It is, most sadly, perhaps the last picture we will see of Tom: "Pynch," member of the P & G; Yearbook; Trade Fairs 2,3,4; Honour Society 3,4; lover of pizza; disliker of hypocrites (as are we!); a man whose pet possession was a typewriter and who aspired to be a physicist when he grew up (wasn't he?!); proud member of the Math Club and El Circulo Espanol. It is as if he passed on willingly -- his books his only legacy other than that which he left Jimmy Donovan in the Senior Class Will: "his big vocabulary. . . ."
By the late 1950's, Pynch had become a late riser with bad dietary habits. Did you ever start your day merrily in the afternoon with a plate of spaghetti and a soft drink, a book on quantum mechanics at your side? He was at college, his alma mater being Cornell, where he learned of Lolita and Pnin from that master of expatriated melancholy, Vladimir Nabokov. To his teacher, he was naught but a pale fire which did not burn brightly, remembered only by the professor's wife because of his "unusual handwriting: half printing, half script." He'd moved from Engineering to the College of Arts and Sciences (what price the study of Physics?!), and he graduated with a BA in June, 1959, with distinction in all subjects.

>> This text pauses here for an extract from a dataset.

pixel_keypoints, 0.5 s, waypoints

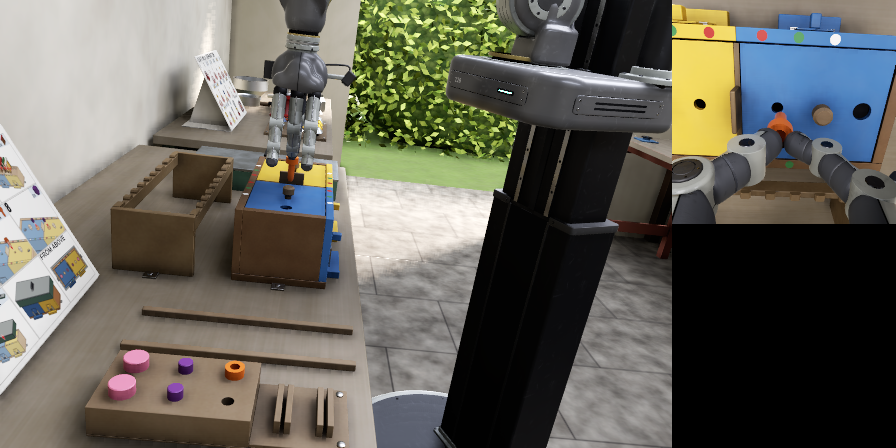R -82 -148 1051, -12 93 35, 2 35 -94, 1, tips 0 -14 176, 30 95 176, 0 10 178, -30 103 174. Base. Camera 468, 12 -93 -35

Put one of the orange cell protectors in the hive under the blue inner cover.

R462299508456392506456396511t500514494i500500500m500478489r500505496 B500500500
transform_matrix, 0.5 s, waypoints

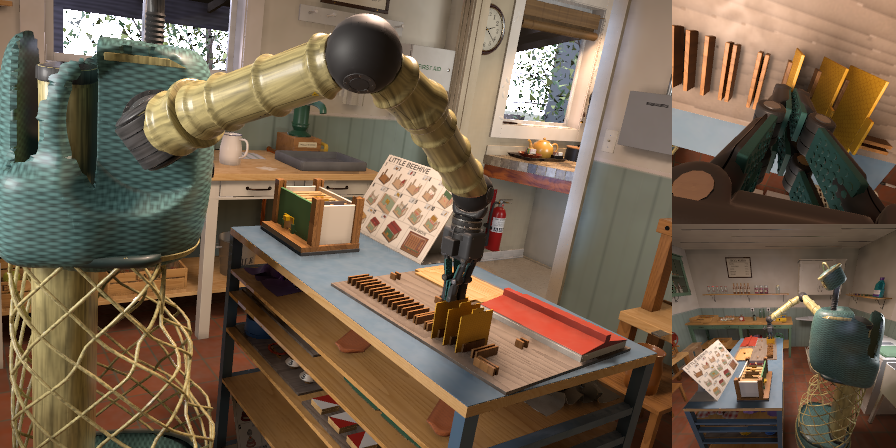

His standards were high, his friends weird. He was closest to Richard Fariña, who looked something like his handsome younger brother. Pynch dedicated his masterwork to this man who staged the happenings which later appear, full-blown, I would say, in Vineland, his friend's picture of the Garden of Edenic Herbs being laid waste by the Godzilla of Government. . . . Short stories also came forth from the Oyster's bi-valve at that time, including several loosely connected tales about a picaresque character named Meatball Mulligan, of which only the perfect scientific quanta of Entropy survive. The big guns took note of Pynch, and he was offered the Woodrow Wilson Fellowship to teach creative writing at Cornell. But the Faceless One (thank God we see his dentata no more!) declined.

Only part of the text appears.